Sometimes, a story is literally too bewildering to really believe at first blush. Documentary cinema is chock full of these tales, which is partly what makes the art form so genuinely enthralling. Despite being more often than not rigid in its structure and form, a compelling, true life story can elevate even the most standard of non-fiction film. And that’s the case with the latest film from directors Rob Cannan and Ross Adam.

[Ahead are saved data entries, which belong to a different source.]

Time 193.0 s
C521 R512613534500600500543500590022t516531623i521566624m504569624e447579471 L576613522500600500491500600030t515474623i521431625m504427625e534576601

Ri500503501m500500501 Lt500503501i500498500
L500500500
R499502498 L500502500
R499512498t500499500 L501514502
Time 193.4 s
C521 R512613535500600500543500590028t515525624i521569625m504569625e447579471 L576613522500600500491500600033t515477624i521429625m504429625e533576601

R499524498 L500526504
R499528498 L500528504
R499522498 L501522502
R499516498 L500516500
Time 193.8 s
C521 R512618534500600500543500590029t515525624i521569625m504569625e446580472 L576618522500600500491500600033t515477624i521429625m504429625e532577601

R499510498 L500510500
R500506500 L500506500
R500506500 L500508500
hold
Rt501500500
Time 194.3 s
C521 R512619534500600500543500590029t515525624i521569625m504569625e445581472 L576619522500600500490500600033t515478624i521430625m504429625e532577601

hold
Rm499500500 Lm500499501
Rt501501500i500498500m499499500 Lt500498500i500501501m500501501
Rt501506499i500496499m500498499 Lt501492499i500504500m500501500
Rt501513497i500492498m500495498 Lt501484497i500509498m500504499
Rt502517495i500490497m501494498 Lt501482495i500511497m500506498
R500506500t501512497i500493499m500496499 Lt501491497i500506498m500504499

Entitled The Lovers and The Despot, Cannan and Adam introduce us to the husband and wife duo of South Korean filmmaker Shin Sang-ok and his muse, actress Choi Eun-hee, who met while working on a film in the 1950s, and subsequently fell head over heels in love. However, things took a troubling turn in the late 1970s, when Choi was kidnapped in Hong Kong by a group of North Korean agents after working on a cavalcade of massively popular films. Shin was subsequently taken while looking for his lover, finding Kim Jong-il ready to proclaim them as his own personal filmmakers. Himself a movie-loving cineaste, the North Korean dictator had the team make 17 features before they ultimately escaped in the late ‘80s.

Structurally, this film is relatively bland. Not much more than a blend of talking head interviews and the occasional bit of archival material, Lovers is at its very best when we get to, as best we can, experience the lives of these two characters. The most intriguing archival footage used here is the rare bit of footage from Shin’s actual directorial work, which helps set the stage for the type of too-crazy-to-be-true by way of introducing this pair through their work. Granted, we don’t dig much into the films themselves, which is admittedly a great sin of the film, but it’s interesting to see their work together. However, the lack of footage from their work in North Korea is a great loss here, with the film deciding to focus solely on the kidnapping and subsequent escape from their captors.

Which isn’t to say that that story is not at all compelling. It absolutely is. The accounts told here regarding the kidnapping the subsequent escape as well as the build up to it are enthralling, with every word seeming like it’s too far fetched to have actually occurred. Romance brewing on the set of a film turning into a life long love affair only to be broken up by two different kidnappings and nearly a decade of working under a dictator is the log line of the greatest drama never made. Clocking in at just over 90 minutes, the film flies by, with a fantastic (if slightly maudlin) score helping to thrust the narrative forward. However, what gets lost here is easily the film’s most exciting theme. Rarely touched, if ever, within this picture is the idea of crafting art under a dictatorial eye. We don’t get any real example of the couple’s work for Jong-il, and the approach taken here by the filmmakers is reliant too heavy on simplistic recounting of details.

A sure-fire hit on VOD and streaming when it arrives, The Lovers and the Despot is a terribly dry non-fiction film elevated by a story that’s absolutely beyond belief. As rousing as the very best TLC documentary you’d get caught watching on a Sunday afternoon, this is best saved for a rainy day when it scrolls across your Netflix screen.